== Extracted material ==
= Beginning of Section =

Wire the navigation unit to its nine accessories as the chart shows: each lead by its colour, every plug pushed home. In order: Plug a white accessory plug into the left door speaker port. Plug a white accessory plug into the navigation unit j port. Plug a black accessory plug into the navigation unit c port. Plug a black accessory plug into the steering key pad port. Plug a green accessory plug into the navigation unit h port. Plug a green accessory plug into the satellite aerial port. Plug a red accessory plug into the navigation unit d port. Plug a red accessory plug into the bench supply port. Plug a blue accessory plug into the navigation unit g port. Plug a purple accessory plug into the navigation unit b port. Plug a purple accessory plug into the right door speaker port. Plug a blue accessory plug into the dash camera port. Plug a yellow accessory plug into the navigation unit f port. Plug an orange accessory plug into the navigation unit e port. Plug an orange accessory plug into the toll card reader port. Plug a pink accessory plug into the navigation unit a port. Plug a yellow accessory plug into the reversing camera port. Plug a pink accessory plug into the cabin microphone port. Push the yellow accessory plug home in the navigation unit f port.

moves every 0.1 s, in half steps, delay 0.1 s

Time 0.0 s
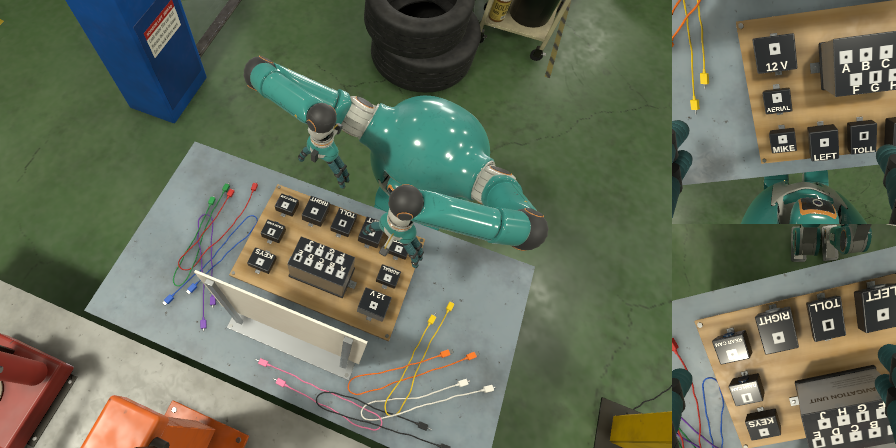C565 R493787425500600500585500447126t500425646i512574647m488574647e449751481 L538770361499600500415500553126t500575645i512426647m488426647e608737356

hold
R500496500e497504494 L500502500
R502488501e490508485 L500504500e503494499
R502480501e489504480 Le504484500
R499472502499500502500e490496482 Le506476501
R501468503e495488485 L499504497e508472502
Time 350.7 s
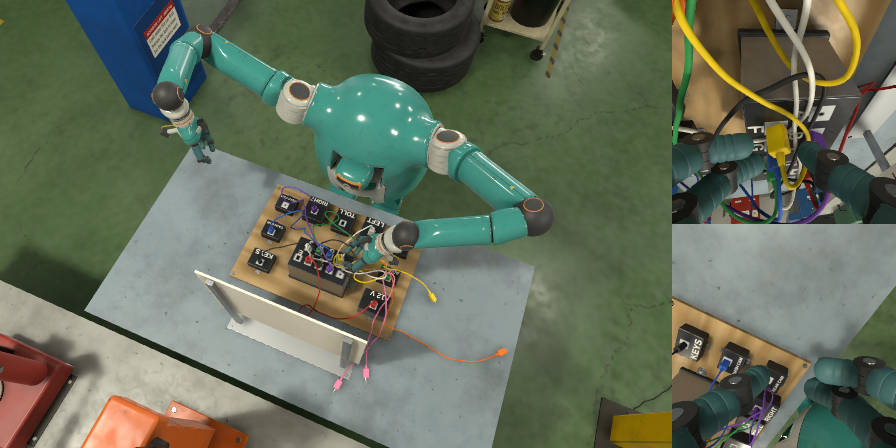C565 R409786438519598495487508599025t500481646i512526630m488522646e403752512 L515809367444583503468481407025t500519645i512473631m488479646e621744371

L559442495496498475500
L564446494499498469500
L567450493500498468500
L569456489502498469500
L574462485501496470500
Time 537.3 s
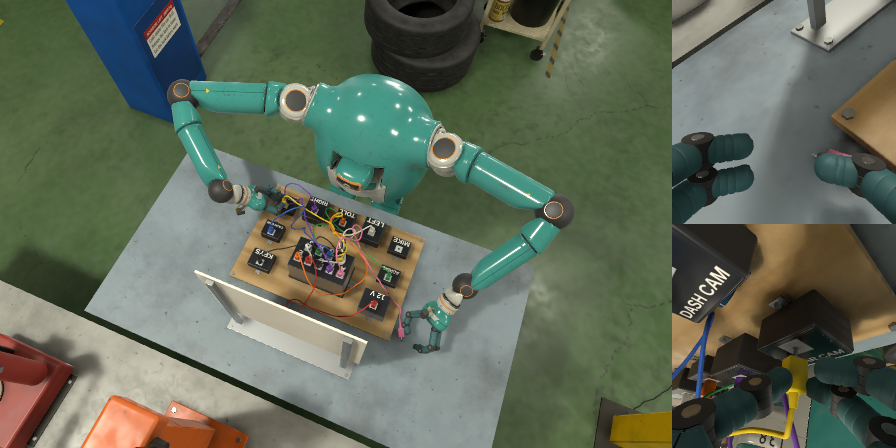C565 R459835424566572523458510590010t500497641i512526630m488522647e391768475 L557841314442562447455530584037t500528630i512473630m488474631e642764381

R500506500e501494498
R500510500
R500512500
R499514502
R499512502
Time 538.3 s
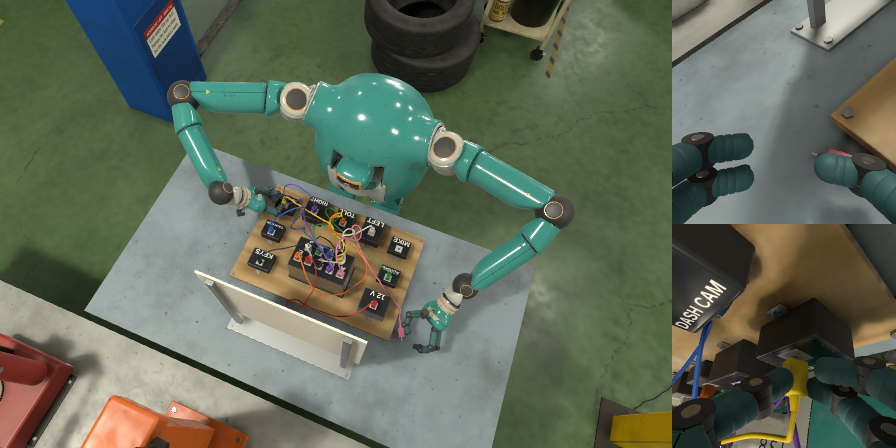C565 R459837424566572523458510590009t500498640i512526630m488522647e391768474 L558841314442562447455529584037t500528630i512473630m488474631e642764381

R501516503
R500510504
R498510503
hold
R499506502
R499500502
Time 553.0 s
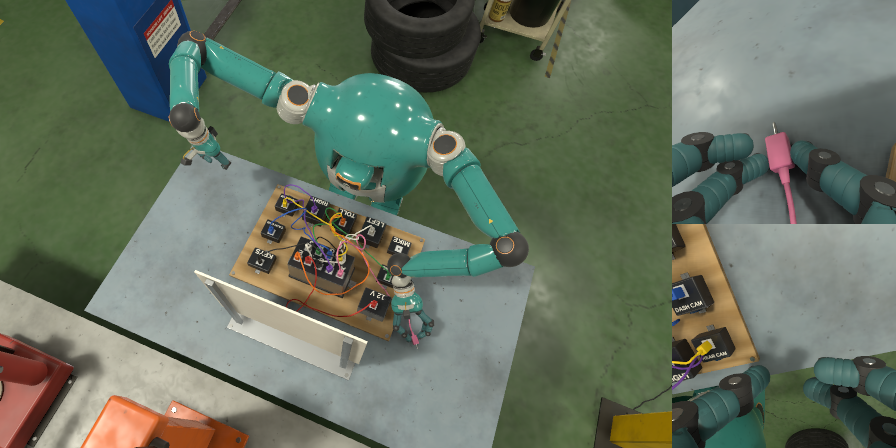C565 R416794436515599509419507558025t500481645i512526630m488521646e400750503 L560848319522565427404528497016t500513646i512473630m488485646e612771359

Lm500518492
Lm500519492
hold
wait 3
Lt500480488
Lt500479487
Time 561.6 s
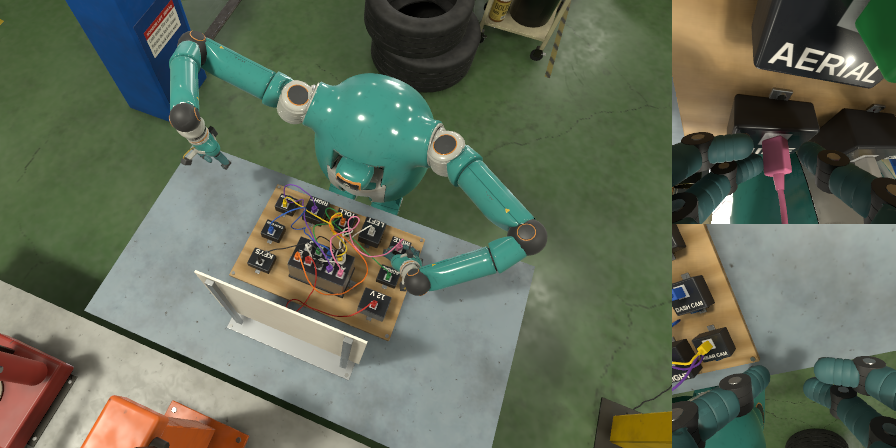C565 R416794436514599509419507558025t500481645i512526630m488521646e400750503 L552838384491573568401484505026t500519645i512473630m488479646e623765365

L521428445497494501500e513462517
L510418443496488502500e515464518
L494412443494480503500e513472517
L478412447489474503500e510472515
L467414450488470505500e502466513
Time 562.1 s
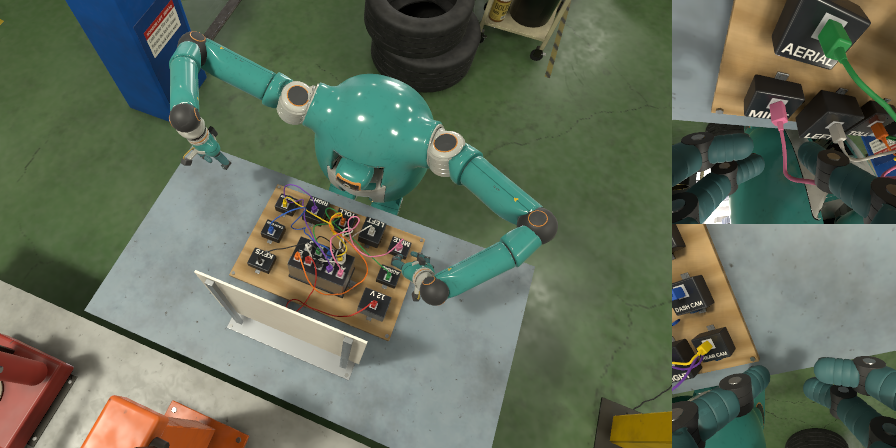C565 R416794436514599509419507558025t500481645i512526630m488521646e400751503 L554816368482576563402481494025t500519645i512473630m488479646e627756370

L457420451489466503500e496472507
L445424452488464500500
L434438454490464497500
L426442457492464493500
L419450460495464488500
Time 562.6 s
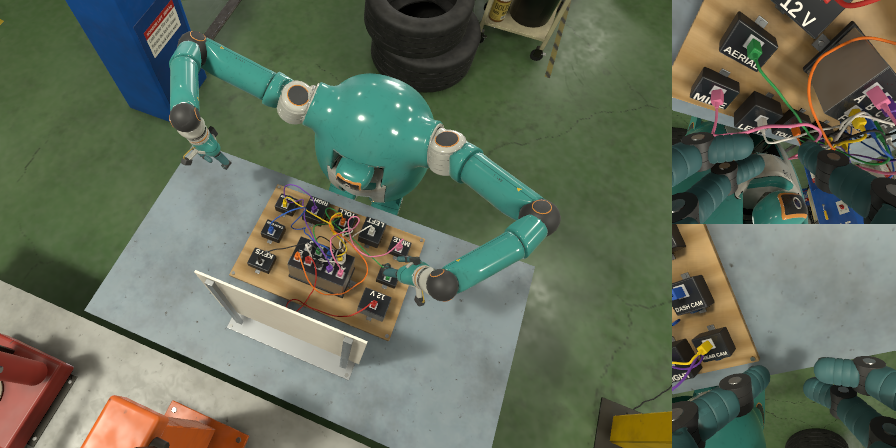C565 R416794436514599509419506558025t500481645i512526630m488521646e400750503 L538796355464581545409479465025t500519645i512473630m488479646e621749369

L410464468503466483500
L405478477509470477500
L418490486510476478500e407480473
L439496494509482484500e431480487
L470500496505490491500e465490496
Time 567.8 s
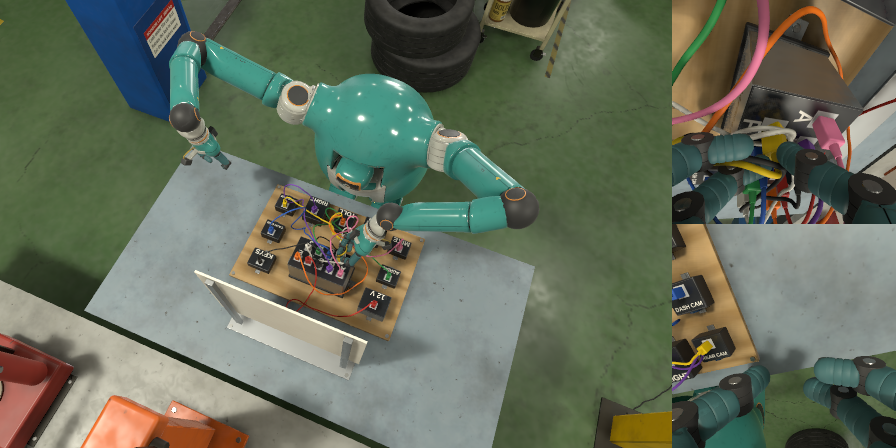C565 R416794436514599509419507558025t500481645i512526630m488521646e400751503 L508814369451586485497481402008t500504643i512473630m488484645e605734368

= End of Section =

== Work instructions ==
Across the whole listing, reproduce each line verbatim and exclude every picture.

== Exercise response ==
Wire the navigation unit to its nine accessories as the chart shows: each lead by its colour, every plug pushed home. In order: Plug a white accessory plug into the left door speaker port. Plug a white accessory plug into the navigation unit j port. Plug a black accessory plug into the navigation unit c port. Plug a black accessory plug into the steering key pad port. Plug a green accessory plug into the navigation unit h port. Plug a green accessory plug into the satellite aerial port. Plug a red accessory plug into the navigation unit d port. Plug a red accessory plug into the bench supply port. Plug a blue accessory plug into the navigation unit g port. Plug a purple accessory plug into the navigation unit b port. Plug a purple accessory plug into the right door speaker port. Plug a blue accessory plug into the dash camera port. Plug a yellow accessory plug into the navigation unit f port. Plug an orange accessory plug into the navigation unit e port. Plug an orange accessory plug into the toll card reader port. Plug a pink accessory plug into the navigation unit a port. Plug a yellow accessory plug into the reversing camera port. Plug a pink accessory plug into the cabin microphone port. Push the yellow accessory plug home in the navigation unit f port.

moves every 0.1 s, in half steps, delay 0.1 s

Time 0.0 s
C565 R493787425500600500585500447126t500425646i512574647m488574647e449751481 L538770361499600500415500553126t500575645i512426647m488426647e608737356

hold
R500496500e497504494 L500502500
R502488501e490508485 L500504500e503494499
R502480501e489504480 Le504484500
R499472502499500502500e490496482 Le506476501
R501468503e495488485 L499504497e508472502
Time 350.7 s
C565 R409786438519598495487508599025t500481646i512526630m488522646e403752512 L515809367444583503468481407025t500519645i512473631m488479646e621744371

L559442495496498475500
L564446494499498469500
L567450493500498468500
L569456489502498469500
L574462485501496470500
Time 537.3 s
C565 R459835424566572523458510590010t500497641i512526630m488522647e391768475 L557841314442562447455530584037t500528630i512473630m488474631e642764381

R500506500e501494498
R500510500
R500512500
R499514502
R499512502
Time 538.3 s
C565 R459837424566572523458510590009t500498640i512526630m488522647e391768474 L558841314442562447455529584037t500528630i512473630m488474631e642764381

R501516503
R500510504
R498510503
hold
R499506502
R499500502
Time 553.0 s
C565 R416794436515599509419507558025t500481645i512526630m488521646e400750503 L560848319522565427404528497016t500513646i512473630m488485646e612771359

Lm500518492
Lm500519492
hold
wait 3
Lt500480488
Lt500479487
Time 561.6 s
C565 R416794436514599509419507558025t500481645i512526630m488521646e400750503 L552838384491573568401484505026t500519645i512473630m488479646e623765365

L521428445497494501500e513462517
L510418443496488502500e515464518
L494412443494480503500e513472517
L478412447489474503500e510472515
L467414450488470505500e502466513
Time 562.1 s
C565 R416794436514599509419507558025t500481645i512526630m488521646e400751503 L554816368482576563402481494025t500519645i512473630m488479646e627756370

L457420451489466503500e496472507
L445424452488464500500
L434438454490464497500
L426442457492464493500
L419450460495464488500
Time 562.6 s
C565 R416794436514599509419506558025t500481645i512526630m488521646e400750503 L538796355464581545409479465025t500519645i512473630m488479646e621749369

L410464468503466483500
L405478477509470477500
L418490486510476478500e407480473
L439496494509482484500e431480487
L470500496505490491500e465490496
Time 567.8 s
C565 R416794436514599509419507558025t500481645i512526630m488521646e400751503 L508814369451586485497481402008t500504643i512473630m488484645e605734368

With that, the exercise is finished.